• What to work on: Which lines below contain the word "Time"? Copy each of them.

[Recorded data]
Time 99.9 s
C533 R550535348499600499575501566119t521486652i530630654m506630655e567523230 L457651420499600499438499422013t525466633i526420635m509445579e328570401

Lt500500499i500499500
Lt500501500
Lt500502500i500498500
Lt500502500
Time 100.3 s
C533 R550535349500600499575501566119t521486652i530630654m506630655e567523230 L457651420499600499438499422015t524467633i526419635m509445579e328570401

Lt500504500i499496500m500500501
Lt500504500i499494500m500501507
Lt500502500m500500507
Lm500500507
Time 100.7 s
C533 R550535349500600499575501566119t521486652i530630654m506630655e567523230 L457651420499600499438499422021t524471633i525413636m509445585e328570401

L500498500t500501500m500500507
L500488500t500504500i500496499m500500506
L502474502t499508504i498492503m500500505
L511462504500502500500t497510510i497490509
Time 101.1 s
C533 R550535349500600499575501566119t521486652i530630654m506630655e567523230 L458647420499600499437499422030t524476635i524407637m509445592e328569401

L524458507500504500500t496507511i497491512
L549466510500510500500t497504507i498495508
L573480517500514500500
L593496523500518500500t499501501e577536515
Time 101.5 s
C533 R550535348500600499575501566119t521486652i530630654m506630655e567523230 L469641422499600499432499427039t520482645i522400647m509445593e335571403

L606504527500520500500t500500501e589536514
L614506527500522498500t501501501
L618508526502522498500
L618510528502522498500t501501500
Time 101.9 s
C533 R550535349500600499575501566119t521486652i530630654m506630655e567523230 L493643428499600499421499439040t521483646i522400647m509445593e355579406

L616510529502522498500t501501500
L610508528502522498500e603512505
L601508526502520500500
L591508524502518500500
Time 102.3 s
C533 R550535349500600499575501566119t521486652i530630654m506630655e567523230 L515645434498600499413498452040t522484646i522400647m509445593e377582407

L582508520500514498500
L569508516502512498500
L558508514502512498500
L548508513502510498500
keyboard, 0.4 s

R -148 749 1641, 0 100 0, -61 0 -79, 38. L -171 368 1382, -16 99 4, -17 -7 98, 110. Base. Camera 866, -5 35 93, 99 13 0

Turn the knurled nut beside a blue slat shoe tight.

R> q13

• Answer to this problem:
Time 99.9 s
Time 100.3 s
Time 100.7 s
Time 101.1 s
Time 101.5 s
Time 101.9 s
Time 102.3 s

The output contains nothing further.